As long as the candidate stays honest from there on out, no harm, no foul, right? Not quite.
In most hiring scenarios, the recruiter retains the power, already having the insight, experience, and technology needed to facilitate the process. But what about that person at the other end? Surely as technology evolves so do the candidates.
Case in point, during a recent conversation, a friend confided in me that they were using a popular “freelance services marketplace” to look for a new job. My jaw agape, I asked what the Sam Hill they meant. The friend continued, though gainfully employed, they hated their current role at a company that blocked most of the internet, making it incredibly difficult for employees to find something new. So rather than spend all of their free time lost somewhere in an ATS, this friend outsourced their search. For the low, low price of 50 dollars, a freelancer would look for 30 openings based on my friend’s interests and qualifications, provide a list for their review and then, apply to the winning selections on their behalf using their resume and an easily customizable cover letter.
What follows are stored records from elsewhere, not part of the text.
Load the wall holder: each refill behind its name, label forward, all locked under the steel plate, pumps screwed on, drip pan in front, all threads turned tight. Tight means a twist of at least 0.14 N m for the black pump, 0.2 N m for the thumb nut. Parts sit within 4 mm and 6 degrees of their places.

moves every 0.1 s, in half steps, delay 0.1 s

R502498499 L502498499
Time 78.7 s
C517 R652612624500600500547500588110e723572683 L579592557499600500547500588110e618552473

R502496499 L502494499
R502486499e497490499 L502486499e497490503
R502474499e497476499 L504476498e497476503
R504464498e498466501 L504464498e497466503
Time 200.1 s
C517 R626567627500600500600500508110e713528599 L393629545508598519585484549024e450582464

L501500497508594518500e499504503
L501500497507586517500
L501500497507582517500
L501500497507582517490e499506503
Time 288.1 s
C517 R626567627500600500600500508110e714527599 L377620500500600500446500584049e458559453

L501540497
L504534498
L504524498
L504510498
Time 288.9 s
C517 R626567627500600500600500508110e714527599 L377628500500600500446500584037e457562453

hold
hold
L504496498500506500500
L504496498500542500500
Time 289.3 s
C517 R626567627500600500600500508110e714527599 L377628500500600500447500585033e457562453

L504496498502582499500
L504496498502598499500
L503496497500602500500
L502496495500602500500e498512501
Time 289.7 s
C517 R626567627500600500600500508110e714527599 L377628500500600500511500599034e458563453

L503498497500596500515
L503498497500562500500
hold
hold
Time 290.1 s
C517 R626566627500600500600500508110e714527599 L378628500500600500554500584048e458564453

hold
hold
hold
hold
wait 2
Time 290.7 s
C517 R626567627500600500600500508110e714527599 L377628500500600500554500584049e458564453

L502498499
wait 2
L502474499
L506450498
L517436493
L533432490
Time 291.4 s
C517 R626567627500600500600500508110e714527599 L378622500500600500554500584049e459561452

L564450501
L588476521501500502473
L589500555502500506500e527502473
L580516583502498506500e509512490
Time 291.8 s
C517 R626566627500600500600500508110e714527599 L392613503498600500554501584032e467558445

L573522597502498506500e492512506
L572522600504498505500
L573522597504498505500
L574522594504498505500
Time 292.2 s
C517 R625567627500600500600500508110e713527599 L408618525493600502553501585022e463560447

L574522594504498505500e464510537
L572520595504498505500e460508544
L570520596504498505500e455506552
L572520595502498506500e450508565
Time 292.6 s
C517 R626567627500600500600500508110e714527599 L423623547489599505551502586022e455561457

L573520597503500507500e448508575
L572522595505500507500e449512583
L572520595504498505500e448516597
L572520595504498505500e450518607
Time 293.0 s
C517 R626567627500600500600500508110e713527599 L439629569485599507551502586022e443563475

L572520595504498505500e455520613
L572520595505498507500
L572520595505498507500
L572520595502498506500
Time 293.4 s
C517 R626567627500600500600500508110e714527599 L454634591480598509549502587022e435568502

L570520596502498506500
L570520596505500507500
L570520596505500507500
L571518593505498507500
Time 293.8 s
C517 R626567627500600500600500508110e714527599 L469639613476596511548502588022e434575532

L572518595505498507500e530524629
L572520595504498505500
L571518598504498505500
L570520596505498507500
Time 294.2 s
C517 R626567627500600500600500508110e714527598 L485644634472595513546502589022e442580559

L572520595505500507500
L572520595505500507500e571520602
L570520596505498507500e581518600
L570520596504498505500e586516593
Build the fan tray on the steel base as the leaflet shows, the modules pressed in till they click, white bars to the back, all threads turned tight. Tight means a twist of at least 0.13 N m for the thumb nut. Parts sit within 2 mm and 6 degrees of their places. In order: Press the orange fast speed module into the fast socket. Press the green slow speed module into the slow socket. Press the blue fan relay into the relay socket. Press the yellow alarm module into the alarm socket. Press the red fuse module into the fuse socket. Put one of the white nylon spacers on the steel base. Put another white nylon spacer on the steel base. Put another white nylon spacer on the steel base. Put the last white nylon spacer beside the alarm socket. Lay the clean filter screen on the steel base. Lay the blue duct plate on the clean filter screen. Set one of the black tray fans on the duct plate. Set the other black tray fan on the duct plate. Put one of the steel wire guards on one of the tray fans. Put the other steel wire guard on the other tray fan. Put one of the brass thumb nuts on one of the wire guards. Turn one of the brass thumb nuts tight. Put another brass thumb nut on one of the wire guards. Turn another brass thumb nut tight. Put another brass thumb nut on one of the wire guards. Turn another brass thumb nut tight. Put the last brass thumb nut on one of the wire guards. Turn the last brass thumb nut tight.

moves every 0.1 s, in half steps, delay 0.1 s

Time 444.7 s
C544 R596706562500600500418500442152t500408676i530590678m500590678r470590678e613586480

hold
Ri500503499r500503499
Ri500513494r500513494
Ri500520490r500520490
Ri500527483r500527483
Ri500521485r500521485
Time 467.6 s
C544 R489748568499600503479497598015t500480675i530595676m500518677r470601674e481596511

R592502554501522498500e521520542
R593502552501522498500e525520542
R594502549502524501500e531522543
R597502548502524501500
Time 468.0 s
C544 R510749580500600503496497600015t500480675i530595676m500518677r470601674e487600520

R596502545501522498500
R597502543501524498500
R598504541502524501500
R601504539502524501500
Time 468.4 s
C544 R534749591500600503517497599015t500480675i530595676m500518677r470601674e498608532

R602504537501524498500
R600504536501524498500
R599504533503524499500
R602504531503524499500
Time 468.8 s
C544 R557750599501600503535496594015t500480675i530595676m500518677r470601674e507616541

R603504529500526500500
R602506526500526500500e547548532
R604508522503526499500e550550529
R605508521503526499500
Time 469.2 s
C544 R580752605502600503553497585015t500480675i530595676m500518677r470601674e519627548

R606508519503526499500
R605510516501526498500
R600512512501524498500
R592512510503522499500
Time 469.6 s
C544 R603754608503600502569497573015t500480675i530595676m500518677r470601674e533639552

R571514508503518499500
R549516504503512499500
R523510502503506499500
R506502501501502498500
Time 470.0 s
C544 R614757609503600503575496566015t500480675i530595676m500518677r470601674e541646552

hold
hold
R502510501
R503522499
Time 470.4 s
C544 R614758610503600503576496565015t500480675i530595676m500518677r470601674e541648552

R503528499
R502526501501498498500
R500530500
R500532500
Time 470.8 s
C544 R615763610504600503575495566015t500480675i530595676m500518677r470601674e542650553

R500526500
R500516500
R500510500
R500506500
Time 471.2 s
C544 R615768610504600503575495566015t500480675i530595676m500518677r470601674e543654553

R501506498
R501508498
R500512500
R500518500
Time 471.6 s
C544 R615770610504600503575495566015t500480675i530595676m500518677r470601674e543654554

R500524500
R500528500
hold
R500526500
Now, given that technology works both ways, I’m not sure why I was surprised. Our exchange prompted so many questions, some that I’ll answer later. First, let’s admit that candidates gaming parts of the process are nothing new. Resumes get inflated, interview questions evaded. Nearly 85 percent of employers report finding a lie or misrepresentation on a resume or a job app – up from 66 percent in 2012. Sometimes, it’s easy to tell if a candidate is lying, sometimes it’s not, but typically, that conversation comes further on down the road around the interview or assessment phase.
There are plenty of reasons for candidates to game the initial interaction, from the aforementioned schedule constraints to application length to an overall frustration with the process. And this isn’t to say the freelance approach is the only way candidates can expedite their search. The internet is ripe with resources like “career coaches” or content that spells out how to beat the bots or pad a resume with keywords. There’s at least one coach out there taking credit for “educating and inspiring” upwards of 265,000 job candidates.
You’re probably thinking, yeah, OK, but does any of that work? Back to my little friend. Three business days after submitting his request, a PDF appeared in his email with links to the 30 job postings. We reviewed them together, agreeing that about ten looked awesome, ten were viable though longshots and the remainder were just too far a commute. Decent results for barely lifting a finger.
Unconvinced, I figured recruiters would see right through it. After all, some 97 percent of recruiters say that discovering a lie would make them reconsider a candidate. And then, I thought bigger picture. This friend has a solid resume, a decent education and a specific skill set that seems to be all the rage as of late. They look like a catch. Unemployment is low and reportedly, job openings outnumber those looking. With all that taking place, now might be the perfect moment for candidates using this friend’s method. At least to get to the next round, rather than cast off in a pile of data. Once that happens, the candidate will likely become the point of contact, and their support system will move on to the next paying customer.
As long as the candidate stays honest from there on out, no harm, no foul, right? Not quite. As of right this second, it seems the most recruiters can do is acknowledge the possibility. Explore tracking applicant IP addresses to see if their contact information matches the submission if you suspect the involvement of a third party. Even moving from application to a phone screen could mean someone else is fronting for the real candidate. Scary stuff, that’s making ongoing due diligence necessary.
Oh, and if you’re wondering whether or not this friend found a new job. Not yet. They have to tackle six scheduled interviews first. Not too shabby for 50 bucks.